Im Feedback, wo Selbst- und Fremdbild aufeinandertreffen, erfährt man nochmals viel über die Reife der Führungskraft. Persönliche Reife heisst, authentisch zu sich selbst zu stehen, zu wissen, wie man sich mit seinen persönlichen Motiven und Stärken optimal positioniert, aber auch, die eigenen Grenzen anzuerkennen.

Akzeptanz von Feedback

In den Feedbackgesprächen wird deutlich, dass Beurteilungs- und Feedbackprozesse mit viel Umsicht und Demut durchzuführen sind. Als zertifiziertes Mitglied von Swiss Assessment setzen wir alles daran, die Beobachtung und Beurteilung nach den Regeln der Kunst und den aktuellen wissenschaftlichen Standards vorzunehmen. Dies bildet die zentrale Grundlage für die Akzeptanz, aber auch für die Objektivität, Neutralität und Treffgenauigkeit der Ergebnisse. Gleichzeitig hängt die Akzeptanz des Feedbacks stark vom Menschenbild der Feedbackgebenden ab. Ressourcenorientierung und Wertschätzung der Stärken bilden die Grundlage, auf der auch im Hinblick auf wahrgenommene Schwächen Klarheit und Transparenz geschaffen werden können.

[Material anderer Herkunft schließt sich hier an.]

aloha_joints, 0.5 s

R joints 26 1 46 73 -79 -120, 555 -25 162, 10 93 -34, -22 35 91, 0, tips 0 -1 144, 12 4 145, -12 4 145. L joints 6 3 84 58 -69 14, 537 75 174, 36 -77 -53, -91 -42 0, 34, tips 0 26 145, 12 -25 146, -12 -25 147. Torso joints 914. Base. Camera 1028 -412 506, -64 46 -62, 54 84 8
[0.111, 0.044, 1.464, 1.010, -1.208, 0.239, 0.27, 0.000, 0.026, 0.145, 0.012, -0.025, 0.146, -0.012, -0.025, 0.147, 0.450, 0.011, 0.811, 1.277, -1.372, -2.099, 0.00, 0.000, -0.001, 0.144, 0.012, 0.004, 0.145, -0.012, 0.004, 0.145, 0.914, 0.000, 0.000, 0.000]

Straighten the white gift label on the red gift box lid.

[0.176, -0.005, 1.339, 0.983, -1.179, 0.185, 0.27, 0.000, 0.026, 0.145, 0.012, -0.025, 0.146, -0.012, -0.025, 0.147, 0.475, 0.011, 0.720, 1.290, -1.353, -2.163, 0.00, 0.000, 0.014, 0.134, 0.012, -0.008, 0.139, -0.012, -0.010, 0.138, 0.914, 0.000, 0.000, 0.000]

Implikationen für Führungskräfte

Hinterfragen Sie sich! Führen Sie Buch über Ihre Erfolge und Misserfolge. Anerkennen Sie Ihre Stärken, akzeptieren Sie aber auch Ihre Grenzen. Fragen Sie bei anderen nach und überprüfen Sie Ihr Selbstbild mittels Perspektivenübernahme. Nutzen Sie für ein neutrales, objektives Fremdbild systematische Instrumente wie 360-Grad-Beurteilungen oder Assessments. Selbstreflexion angereichert mit Fremdreflexion bildet die Grundlage für die persönliche Entwicklung.